World Commision on Environment and Development (WCED) menyatakan bahwa penyediaan pangan bagi seluruh penduduk dunia yang terus meningkat merupakan masalah dan tantangan besar yang harus dihadapi oleh sektor pertanian dunia. Diperlukan adanya pendekatan baru untuk pengembangan pertanian dalam rangka memenuhi kebutuhan pangan dunia saat ini dan mendatang. Dikarenakan, surplus produksi pangan dunia ternyata tidak mampu memecahkan persoalan kelaparan (Barichello dalam Malik, 2014). Fenomena tersebut juga terjadi di Indonesia. Informasi mengenai surplus produksi pangan digaungkan setiap waktu melalui media masa, namun realitanya masih banyak masyarakat yang kekurangan pangan dan terancam kelaparan, bahkan di beberapa wilayah masih banyak ditemukan kasus balita gizi buruk. Oleh karena itu, masalah pangan harus menjadi principal point dalam strategi pembangunan.
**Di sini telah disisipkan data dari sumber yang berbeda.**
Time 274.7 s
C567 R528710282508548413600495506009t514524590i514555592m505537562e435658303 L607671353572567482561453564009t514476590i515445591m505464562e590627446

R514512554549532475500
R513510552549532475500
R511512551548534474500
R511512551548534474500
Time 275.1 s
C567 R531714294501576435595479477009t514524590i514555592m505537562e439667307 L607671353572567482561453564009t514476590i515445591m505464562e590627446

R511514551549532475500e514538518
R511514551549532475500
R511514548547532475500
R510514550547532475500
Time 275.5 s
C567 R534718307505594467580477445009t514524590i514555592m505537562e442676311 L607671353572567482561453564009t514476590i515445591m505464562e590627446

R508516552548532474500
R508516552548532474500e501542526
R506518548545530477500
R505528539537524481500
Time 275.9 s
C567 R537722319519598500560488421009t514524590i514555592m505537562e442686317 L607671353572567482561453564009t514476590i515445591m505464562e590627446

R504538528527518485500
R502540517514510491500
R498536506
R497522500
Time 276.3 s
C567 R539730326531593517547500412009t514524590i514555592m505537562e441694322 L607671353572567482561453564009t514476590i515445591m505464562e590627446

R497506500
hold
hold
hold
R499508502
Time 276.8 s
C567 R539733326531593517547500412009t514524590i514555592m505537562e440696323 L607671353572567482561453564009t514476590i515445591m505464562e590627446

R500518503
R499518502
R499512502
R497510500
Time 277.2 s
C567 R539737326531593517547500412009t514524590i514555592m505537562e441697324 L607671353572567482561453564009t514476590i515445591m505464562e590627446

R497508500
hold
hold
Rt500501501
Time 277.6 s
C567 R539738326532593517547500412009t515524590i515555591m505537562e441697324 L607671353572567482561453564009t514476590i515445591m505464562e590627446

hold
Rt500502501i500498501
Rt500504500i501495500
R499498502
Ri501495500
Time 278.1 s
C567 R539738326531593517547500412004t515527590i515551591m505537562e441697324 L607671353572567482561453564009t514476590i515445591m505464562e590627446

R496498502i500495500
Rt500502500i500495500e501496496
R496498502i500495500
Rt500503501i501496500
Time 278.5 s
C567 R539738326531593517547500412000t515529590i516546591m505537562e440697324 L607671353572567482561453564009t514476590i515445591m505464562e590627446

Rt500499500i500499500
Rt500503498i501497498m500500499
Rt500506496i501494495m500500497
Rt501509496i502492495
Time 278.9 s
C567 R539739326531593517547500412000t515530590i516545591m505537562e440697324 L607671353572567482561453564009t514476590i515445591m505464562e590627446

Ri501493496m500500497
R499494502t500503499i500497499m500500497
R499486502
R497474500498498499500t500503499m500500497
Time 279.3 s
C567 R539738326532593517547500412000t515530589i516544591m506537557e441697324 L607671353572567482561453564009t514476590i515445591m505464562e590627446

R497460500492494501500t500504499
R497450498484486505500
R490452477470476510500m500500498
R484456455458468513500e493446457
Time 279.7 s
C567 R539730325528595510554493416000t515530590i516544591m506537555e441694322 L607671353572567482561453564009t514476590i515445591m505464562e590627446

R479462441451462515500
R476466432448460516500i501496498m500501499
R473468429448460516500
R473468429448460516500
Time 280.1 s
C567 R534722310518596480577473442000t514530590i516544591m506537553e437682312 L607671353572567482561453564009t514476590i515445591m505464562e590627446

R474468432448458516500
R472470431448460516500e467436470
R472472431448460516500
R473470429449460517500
Indonesia saat ini mengalami permasalahan kerawanan pangan yang cukup serius. Memang secara makro menurut data Susenas, ketersediaan produksi pangan dan pencapaian kualitas konsumsi pangan yang ditunjukkan oleh AKE, AKP dan PPH telah menunjukkan kearah peningkatan yang berarti. Akan tetapi secara mikro menunjukkan

masih banyak terjadi kasus kelaparan, busung lapar, kekurangan gizi (malnutrisi), kwashiorkor dan berbagai kasus gizi buruk lainnya diberbagai daerah wilayah tanah air. Hal ini umumnya terjadi pada rumahtangga miskin dipedesaan. Sebagaimana menurut Nainggolan (2006) sekitar 39.05 orang miskin di Indonesia dan 68 persen diantaran berada dipedesaan. Golongan inilah yang paling rentan terjadi kerawanan pangan. Hal ini disebabkan aksesibilitas kemampuan membeli bahan pangan pada golongan ini masih sangat rendah.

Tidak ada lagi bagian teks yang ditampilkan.